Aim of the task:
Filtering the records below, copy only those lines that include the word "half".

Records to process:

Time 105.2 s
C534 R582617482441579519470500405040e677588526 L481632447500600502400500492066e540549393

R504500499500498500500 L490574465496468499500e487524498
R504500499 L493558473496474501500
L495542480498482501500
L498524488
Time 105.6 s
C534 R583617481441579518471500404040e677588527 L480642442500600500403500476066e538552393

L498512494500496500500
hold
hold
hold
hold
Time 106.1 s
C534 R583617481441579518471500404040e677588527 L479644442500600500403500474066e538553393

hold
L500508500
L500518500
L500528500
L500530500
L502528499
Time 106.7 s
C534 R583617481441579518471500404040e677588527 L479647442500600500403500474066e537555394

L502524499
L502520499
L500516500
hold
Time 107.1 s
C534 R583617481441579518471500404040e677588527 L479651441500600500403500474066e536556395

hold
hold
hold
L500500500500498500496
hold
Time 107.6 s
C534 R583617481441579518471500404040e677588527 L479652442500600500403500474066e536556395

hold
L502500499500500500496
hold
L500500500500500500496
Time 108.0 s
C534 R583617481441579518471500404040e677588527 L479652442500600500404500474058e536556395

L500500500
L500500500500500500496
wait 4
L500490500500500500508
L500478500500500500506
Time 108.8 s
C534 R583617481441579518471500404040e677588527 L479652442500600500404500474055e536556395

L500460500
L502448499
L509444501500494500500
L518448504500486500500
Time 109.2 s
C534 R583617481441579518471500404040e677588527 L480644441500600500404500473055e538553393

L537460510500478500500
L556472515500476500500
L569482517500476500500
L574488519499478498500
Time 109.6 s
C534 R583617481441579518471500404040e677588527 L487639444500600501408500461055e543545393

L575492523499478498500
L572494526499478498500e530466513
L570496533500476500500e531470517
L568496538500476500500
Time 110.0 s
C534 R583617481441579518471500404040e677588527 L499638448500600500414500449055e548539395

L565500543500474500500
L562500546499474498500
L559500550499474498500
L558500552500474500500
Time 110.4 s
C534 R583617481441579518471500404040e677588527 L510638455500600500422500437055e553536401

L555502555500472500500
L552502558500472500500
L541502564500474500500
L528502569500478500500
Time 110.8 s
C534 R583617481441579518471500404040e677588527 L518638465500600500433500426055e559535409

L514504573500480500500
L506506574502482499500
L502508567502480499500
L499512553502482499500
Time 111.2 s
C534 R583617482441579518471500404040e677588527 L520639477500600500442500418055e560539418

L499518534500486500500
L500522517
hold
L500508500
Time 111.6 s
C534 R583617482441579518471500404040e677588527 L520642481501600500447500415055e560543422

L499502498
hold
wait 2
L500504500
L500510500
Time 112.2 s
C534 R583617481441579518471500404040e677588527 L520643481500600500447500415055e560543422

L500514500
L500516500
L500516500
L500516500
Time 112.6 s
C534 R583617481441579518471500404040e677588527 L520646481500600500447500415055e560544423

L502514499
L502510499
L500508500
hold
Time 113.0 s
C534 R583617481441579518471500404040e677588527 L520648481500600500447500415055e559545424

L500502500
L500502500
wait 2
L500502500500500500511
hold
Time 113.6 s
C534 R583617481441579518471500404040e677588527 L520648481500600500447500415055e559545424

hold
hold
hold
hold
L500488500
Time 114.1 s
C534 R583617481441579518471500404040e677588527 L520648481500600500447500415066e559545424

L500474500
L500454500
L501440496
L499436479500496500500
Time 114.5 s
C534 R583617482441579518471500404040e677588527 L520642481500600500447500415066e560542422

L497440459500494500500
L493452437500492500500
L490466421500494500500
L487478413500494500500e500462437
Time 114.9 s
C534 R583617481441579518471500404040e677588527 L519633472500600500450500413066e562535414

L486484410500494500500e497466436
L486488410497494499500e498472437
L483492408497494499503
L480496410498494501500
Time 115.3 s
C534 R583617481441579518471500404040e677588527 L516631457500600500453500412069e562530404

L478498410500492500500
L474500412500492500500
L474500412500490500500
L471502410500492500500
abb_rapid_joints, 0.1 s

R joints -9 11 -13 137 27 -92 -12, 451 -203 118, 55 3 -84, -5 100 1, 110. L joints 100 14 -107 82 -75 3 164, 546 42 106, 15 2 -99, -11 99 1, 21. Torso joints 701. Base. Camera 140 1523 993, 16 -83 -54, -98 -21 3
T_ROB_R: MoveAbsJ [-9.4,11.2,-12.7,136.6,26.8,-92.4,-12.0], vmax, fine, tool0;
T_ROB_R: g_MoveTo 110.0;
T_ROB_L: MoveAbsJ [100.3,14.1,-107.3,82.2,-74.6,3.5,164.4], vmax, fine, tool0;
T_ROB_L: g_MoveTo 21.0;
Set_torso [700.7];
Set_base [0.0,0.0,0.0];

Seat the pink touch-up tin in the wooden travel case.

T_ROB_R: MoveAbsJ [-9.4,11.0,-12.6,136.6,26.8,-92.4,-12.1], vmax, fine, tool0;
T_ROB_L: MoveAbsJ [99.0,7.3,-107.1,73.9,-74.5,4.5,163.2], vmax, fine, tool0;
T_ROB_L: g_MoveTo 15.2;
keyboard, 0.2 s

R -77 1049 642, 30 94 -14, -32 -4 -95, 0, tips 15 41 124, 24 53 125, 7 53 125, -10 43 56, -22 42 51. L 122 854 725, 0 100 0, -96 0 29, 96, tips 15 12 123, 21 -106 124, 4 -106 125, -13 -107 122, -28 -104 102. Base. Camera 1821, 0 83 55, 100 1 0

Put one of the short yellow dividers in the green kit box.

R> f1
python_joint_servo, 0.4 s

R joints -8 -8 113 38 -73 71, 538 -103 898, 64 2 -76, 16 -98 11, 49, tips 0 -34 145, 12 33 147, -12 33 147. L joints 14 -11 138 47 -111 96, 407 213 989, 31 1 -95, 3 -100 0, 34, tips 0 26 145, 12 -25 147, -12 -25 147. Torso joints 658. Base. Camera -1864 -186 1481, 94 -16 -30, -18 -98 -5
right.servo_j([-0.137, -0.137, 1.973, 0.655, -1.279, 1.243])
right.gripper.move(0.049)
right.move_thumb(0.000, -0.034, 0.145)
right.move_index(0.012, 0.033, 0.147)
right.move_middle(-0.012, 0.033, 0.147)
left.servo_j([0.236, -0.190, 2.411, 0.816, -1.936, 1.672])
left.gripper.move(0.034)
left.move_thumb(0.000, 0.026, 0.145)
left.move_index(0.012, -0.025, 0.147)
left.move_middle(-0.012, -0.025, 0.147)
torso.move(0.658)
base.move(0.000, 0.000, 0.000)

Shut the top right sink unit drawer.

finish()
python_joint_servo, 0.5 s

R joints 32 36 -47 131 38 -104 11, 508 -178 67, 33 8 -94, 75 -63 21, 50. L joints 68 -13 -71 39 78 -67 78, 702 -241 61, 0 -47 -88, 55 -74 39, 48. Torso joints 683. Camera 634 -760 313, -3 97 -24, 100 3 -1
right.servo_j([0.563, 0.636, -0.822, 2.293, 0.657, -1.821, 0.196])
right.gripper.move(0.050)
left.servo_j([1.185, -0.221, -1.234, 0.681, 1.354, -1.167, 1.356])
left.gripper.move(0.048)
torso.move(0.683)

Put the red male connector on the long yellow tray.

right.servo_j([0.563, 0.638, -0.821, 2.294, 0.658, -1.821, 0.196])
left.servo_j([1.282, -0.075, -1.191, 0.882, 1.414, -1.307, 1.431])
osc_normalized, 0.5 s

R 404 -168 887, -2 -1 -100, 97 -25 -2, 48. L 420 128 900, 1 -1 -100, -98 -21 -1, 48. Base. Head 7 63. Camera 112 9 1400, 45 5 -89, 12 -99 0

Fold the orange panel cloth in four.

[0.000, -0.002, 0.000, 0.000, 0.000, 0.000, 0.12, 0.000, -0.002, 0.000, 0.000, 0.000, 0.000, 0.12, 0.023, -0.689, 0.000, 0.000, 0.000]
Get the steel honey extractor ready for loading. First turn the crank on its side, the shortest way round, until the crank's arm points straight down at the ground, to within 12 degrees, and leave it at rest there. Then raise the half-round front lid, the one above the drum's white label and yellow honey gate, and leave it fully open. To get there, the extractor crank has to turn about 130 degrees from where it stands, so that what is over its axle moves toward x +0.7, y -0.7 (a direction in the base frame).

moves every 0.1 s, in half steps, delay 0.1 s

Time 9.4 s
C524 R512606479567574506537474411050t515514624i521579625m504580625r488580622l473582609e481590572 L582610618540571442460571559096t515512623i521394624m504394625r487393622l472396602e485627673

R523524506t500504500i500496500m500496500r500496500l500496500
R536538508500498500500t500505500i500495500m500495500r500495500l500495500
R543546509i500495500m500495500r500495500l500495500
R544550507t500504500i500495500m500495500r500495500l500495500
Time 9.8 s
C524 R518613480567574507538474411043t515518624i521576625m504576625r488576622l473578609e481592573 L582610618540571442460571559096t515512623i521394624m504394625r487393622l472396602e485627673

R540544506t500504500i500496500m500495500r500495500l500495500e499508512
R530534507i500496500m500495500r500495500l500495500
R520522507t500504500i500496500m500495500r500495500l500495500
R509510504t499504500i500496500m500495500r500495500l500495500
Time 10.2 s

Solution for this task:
Get the steel honey extractor ready for loading. First turn the crank on its side, the shortest way round, until the crank's arm points straight down at the ground, to within 12 degrees, and leave it at rest there. Then raise the half-round front lid, the one above the drum's white label and yellow honey gate, and leave it fully open. To get there, the extractor crank has to turn about 130 degrees from where it stands, so that what is over its axle moves toward x +0.7, y -0.7 (a direction in the base frame).
moves every 0.1 s, in half steps, delay 0.1 s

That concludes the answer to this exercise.